The National Museum, meanwhile, has a curious case of its own. It has not one but two boards: a board of visitors, which is a relic of the 1877 Act, and a caretaker board, set up in expectation of the "imminent" arrival of the 1997 Act. Implementation of the Act would regularise this situation, but Pat Wallace questions whether the type of board envisaged by the Act would be better for the museum. "The mere idea of a board doesn't confirm freedom. If you had a board doing its job in the way that the caretakers of the British Museum do theirs we could do an awful lot more. A board which would prioritise the policy and developmental needs of the museum; a board with a nationally respected chairperson which would attract more investment by impressing on government the need to develop the museum by realising the visions of the director and staff."
He believes that under the new Act the board is designed to be a kind of über- director: more of a restriction than a liberation. "The wording is very strange.
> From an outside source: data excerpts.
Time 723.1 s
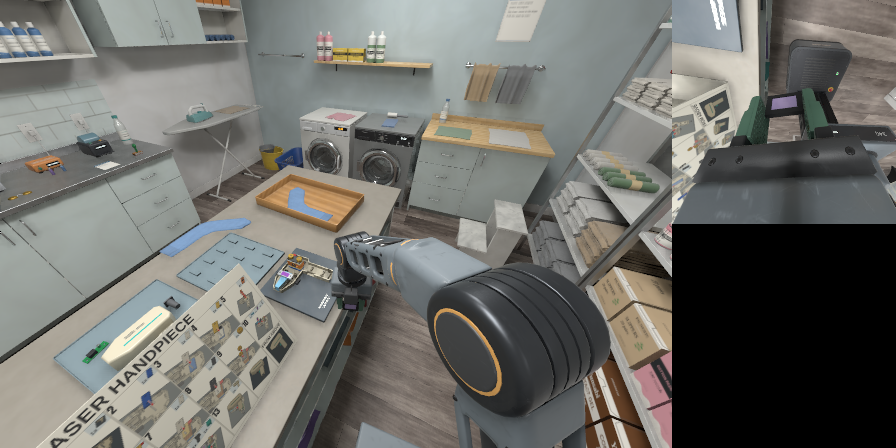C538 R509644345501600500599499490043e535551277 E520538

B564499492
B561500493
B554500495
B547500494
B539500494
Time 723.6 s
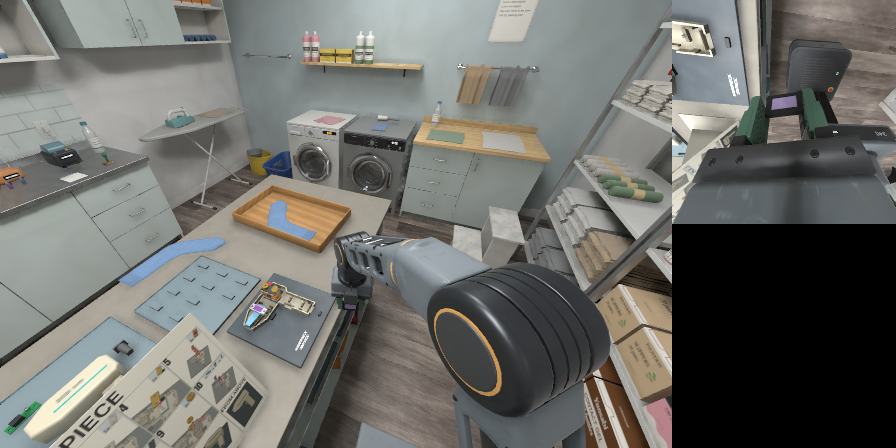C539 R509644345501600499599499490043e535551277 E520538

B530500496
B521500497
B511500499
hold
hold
For instance, if you read the Act there's a threat under the National Monuments Act that the role of the museum in its consultative capacity vis-à-vis artefacts from excavations, et cetera, would be taken away. Now does that sound like more freedom? It isn't. It's the end of the freedom."
In the coming weeks, it is said, the Department of Arts, Sport and Tourism will be involved in detailed discussions with the Department of Finance about the implications of the Act. Money will be at the centre of those discussions, and April 1st may see many of the questions answered. Cynicism aside, however, the future of our national treasures is a question that should, if it is asked properly, go way, way beyond price.